The plan is likely to pass muster with an Obama administration, eager to fight climate change, and could serve as a model for other states. It also sends a message internationally. The state's effort to reduce the average Californian's carbon "footprint" – from 14 tons per year to around 10 tons by 2020 – is an ambitious goal that is attracting foreign attention.
“As world leaders meet in Poland to negotiate an international climate deal, California regulators set an international and national standard for how to meet aggressive targets to cut global-warming pollution that will create a high-wage, clean high-tech economy,” said Derek Walker, director of the California Climate Initiative of the Environmental Defense Fund (EDF). On Friday, the United Nations’ was nearing the end of its climate negotiations in Poznan, Poland.
The California Air Resources Board – the body charged with overseeing the implementation of the state's 2006 Global Warming Solutions Act (AB32) – unanimously approved the roadmap of strategies that sets out the details of how annual emissions will be cut.
Seven Western states (Arizona, California, Montana, New Mexico, Oregon, Washington, and Utah) and four Canadian provinces (British Columbia, Manitoba, Quebec and Ontario) have followed California’s lead by pledging to cut greenhouse gas emissions as part of a Western Climate Initiative.
“Once again, California leads the nation in environmental laws,” says Robert Stern, president of the Center for Governmental Studies, a political reform and community development group in Los Angeles. “What is ironic is that it is a Republican governor who is the catalyst for this action, since past environmental innovations in California have been opposed by the Bush administration. With a new Democratic administration about to take over the federal government, it is unlikely that the federal government will drag its heels and make any attempt to undercut the California and Western state effort in this area. In fact, this effort might be the model for federal action.”
Some in the business community are critical, saying that the new rules will sock consumers with billions of dollars in increased electricity and natural gas prices, new carbon and water fees, high building costs, rents, and mortgages.
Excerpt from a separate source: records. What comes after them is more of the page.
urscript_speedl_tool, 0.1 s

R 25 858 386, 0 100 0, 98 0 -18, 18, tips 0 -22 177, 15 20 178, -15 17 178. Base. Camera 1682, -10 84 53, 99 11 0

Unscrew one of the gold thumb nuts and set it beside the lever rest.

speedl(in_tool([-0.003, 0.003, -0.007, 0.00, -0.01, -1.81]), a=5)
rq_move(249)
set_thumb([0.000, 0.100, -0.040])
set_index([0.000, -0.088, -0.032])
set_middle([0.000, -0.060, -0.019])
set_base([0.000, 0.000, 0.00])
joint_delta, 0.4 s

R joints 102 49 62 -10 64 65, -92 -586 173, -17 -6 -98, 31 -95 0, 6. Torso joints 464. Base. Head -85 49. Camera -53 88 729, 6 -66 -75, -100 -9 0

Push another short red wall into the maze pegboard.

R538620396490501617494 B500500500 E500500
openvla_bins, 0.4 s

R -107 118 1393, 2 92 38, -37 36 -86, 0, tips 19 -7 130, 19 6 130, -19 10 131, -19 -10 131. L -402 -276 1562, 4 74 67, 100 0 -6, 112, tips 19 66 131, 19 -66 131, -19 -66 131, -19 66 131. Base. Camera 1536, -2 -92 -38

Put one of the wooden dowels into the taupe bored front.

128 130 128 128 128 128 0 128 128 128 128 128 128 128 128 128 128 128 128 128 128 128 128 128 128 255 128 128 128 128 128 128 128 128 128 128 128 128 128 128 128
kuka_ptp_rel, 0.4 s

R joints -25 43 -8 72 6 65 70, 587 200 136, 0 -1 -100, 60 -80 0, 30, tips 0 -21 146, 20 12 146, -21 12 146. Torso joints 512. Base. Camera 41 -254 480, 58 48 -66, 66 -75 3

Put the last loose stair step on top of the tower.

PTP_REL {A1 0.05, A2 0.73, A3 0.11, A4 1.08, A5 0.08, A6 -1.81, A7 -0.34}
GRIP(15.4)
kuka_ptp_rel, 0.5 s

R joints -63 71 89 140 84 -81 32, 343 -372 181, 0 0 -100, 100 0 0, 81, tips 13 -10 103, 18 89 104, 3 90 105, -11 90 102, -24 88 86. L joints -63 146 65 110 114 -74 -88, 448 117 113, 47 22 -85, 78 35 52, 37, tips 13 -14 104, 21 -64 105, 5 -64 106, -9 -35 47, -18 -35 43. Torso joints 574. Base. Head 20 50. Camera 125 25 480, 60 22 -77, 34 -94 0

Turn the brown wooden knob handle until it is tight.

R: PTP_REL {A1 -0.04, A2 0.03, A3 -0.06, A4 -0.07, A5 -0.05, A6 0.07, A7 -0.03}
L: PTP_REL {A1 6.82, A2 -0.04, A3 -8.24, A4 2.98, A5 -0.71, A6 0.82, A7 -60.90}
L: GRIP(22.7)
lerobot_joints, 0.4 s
“California consumers and businesses deserve to know what the cost of AB32 implementation means to them now and into the future," said Dorothy Rothrock, spokesman for the California Manufacturers and Technology Association, and cochair of the AB32 Implementation Group, a statewide coalition of more than 180 businesses. "The AB32 scoping plan is very ambitious and we need to get it right if we expect other states, the nation, and the world to align with California’s model.”
But some political experts say the effort will become a new model for the Obama administration. They claim it will increase gross state product by $76 billion, boost household incomes by $48 billion, and create as many as 403,000 jobs in a new, clean-energy economy.
“California already leads the nation in clean-tech investment,” said James Fine, EDF economist and policy scientist. “The Air Resources Board’s approval of its plan to implement the Global Warming Solutions Act will reinforce this trend. Our state is well-positioned to make enacting this law an opportunity, both economically and environmentally, rather than a burden, as some naysayers suggest. By approving the action plan, ARB is acknowledging definitively that the most expensive option for California is inaction in fighting global warming.”